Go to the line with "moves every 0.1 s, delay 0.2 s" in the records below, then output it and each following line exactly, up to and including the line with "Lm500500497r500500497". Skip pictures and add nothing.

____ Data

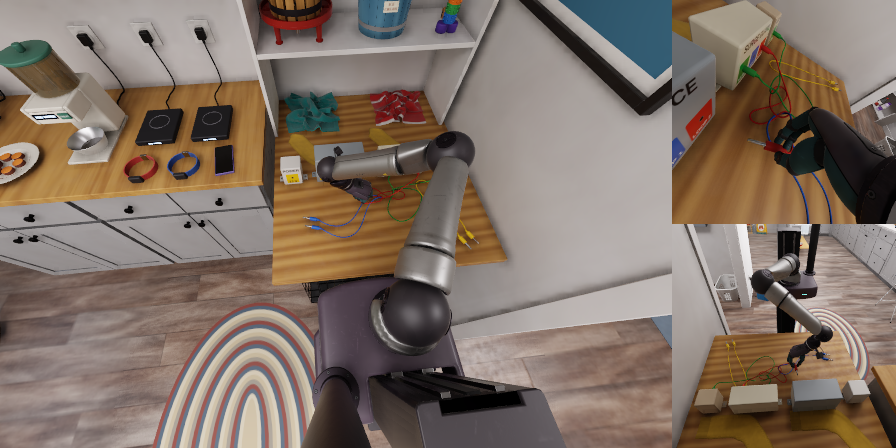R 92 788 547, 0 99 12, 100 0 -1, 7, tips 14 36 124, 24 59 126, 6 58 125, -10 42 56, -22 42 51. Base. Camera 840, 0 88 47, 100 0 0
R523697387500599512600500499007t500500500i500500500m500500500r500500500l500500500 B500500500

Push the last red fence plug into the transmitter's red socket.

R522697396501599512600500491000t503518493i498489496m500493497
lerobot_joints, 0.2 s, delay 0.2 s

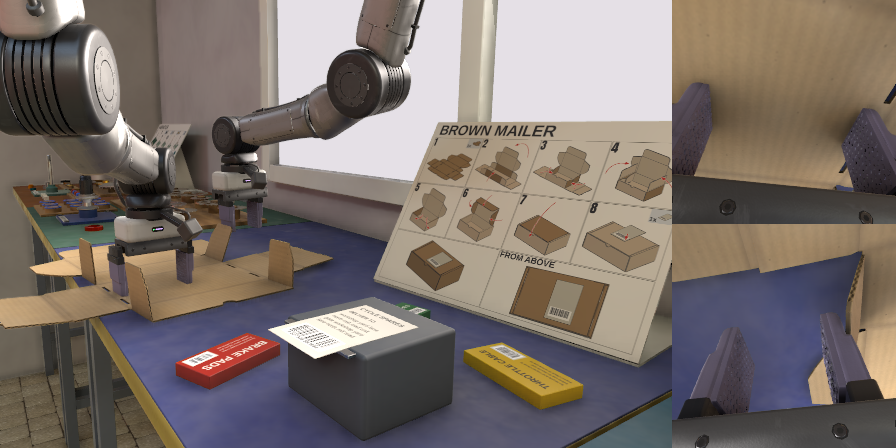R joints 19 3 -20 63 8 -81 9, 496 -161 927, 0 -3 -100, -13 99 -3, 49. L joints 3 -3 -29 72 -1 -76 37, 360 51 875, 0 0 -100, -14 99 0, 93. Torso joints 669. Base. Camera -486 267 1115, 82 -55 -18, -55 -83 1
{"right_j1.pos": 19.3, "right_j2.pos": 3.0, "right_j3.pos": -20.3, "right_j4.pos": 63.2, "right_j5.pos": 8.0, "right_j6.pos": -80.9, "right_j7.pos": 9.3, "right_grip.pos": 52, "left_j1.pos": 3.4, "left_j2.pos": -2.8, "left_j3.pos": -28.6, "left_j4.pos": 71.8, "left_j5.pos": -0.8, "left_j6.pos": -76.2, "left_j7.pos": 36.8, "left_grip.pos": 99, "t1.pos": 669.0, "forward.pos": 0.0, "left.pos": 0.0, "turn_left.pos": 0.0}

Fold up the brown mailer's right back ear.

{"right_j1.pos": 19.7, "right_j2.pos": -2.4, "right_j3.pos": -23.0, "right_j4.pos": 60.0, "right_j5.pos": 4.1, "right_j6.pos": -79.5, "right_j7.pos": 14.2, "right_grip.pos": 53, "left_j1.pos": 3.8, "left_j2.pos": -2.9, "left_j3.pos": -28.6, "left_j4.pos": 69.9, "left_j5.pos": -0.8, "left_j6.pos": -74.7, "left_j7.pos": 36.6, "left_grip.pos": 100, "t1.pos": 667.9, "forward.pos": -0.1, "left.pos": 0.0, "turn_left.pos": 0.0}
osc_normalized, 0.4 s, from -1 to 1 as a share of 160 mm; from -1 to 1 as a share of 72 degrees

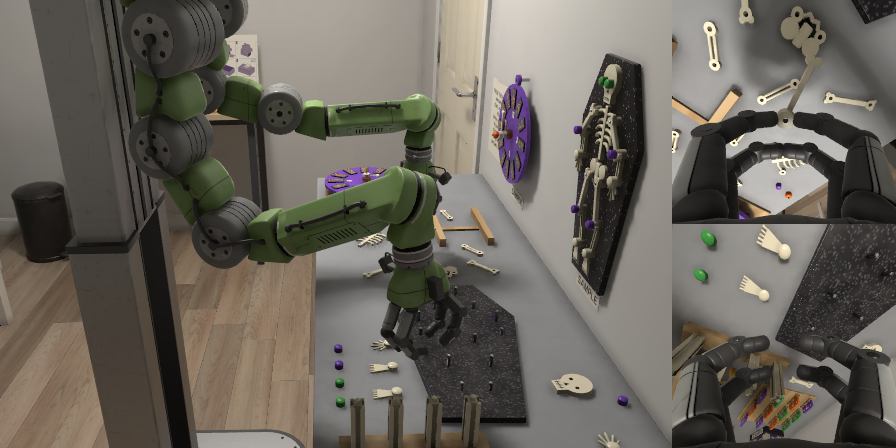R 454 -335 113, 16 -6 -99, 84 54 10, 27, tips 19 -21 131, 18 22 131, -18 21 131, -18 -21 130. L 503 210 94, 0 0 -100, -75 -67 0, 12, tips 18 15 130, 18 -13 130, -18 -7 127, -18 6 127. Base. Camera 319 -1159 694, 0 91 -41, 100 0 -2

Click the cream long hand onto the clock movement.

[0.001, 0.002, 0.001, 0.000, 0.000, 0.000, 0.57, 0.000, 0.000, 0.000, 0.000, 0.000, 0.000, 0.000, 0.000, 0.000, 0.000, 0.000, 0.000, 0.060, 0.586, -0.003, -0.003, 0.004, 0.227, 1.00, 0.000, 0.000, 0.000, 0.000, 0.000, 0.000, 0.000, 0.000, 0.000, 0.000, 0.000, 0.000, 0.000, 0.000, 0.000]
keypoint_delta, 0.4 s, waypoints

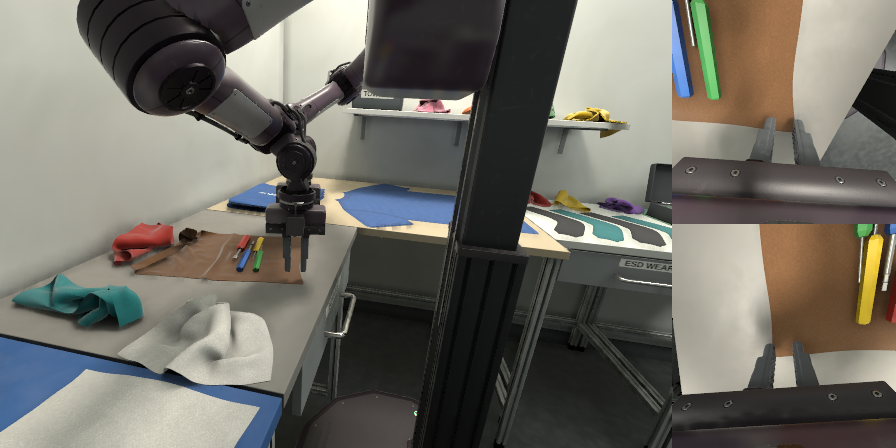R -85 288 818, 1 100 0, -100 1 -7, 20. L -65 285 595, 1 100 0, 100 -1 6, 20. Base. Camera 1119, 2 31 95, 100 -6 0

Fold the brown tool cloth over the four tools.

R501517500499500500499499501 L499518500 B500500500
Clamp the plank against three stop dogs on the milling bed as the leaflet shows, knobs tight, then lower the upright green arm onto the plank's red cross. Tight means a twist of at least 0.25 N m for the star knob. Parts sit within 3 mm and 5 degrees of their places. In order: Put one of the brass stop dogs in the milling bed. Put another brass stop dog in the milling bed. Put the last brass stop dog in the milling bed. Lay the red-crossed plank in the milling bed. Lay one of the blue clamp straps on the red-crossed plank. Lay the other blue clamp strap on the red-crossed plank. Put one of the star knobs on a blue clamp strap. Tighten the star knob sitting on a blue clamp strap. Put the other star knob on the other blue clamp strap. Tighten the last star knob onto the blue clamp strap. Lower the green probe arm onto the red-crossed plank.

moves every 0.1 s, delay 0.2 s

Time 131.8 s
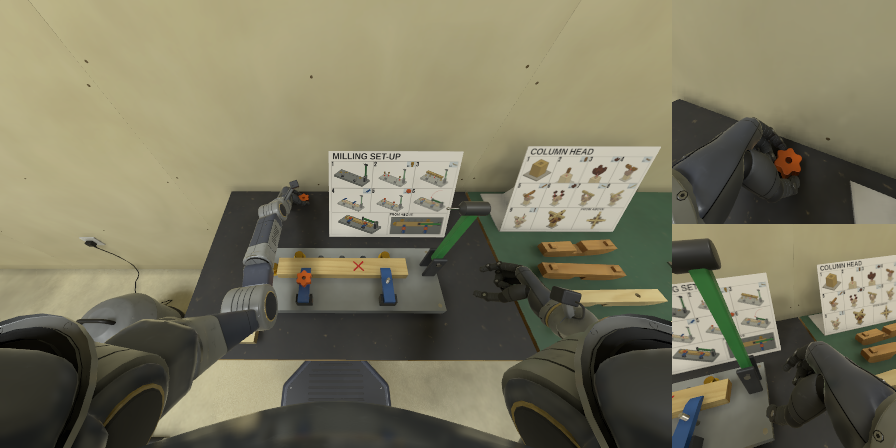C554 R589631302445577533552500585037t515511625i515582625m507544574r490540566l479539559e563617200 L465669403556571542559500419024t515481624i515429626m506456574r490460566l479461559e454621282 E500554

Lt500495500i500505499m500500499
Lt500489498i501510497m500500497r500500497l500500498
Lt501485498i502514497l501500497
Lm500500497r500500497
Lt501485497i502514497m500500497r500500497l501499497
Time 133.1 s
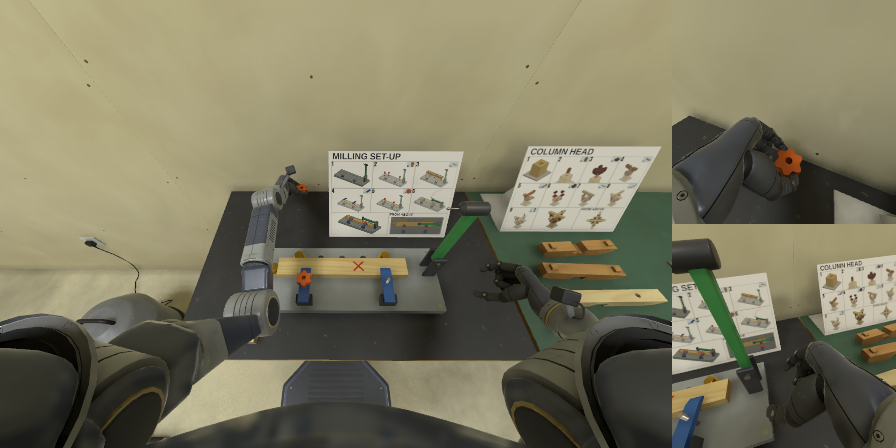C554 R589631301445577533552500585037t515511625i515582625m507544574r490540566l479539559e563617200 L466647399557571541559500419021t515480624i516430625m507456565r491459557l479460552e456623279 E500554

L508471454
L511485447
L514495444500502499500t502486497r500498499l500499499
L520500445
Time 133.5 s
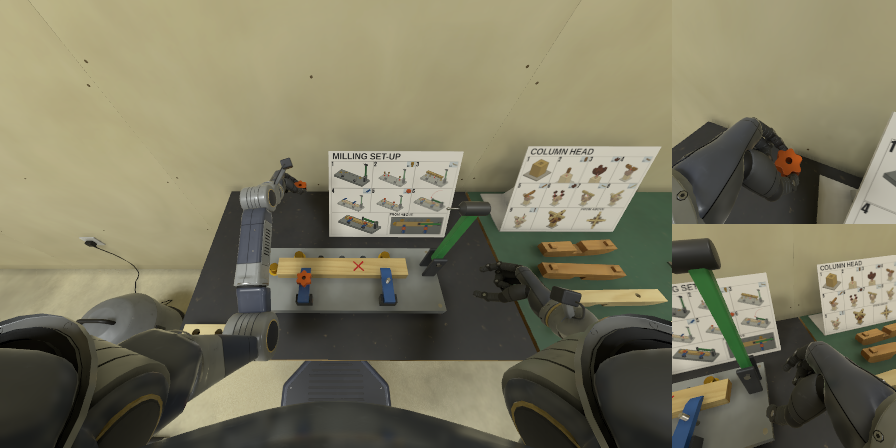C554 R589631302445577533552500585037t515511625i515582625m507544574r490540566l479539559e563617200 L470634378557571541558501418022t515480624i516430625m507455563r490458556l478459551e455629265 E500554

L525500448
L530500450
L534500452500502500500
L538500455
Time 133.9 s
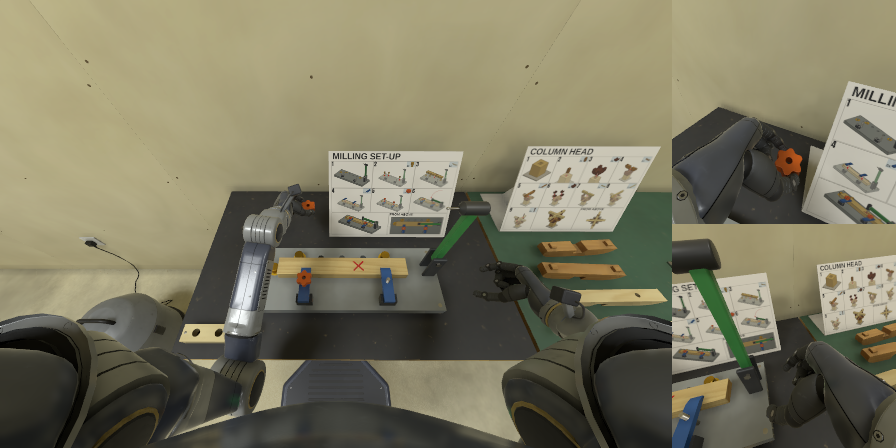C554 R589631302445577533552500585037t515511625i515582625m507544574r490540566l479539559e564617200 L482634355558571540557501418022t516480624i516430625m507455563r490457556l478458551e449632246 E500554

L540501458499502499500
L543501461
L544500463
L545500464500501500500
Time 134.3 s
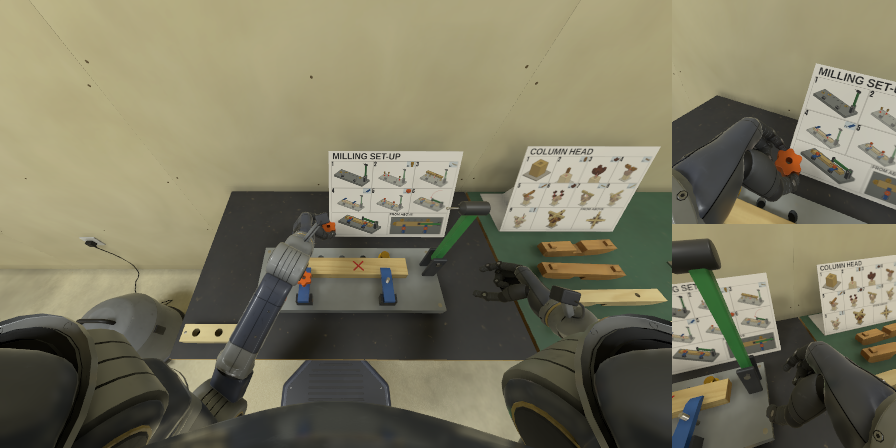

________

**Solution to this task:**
moves every 0.1 s, delay 0.2 s

Time 131.8 s
C554 R589631302445577533552500585037t515511625i515582625m507544574r490540566l479539559e563617200 L465669403556571542559500419024t515481624i515429626m506456574r490460566l479461559e454621282 E500554

Lt500495500i500505499m500500499
Lt500489498i501510497m500500497r500500497l500500498
Lt501485498i502514497l501500497
Lm500500497r500500497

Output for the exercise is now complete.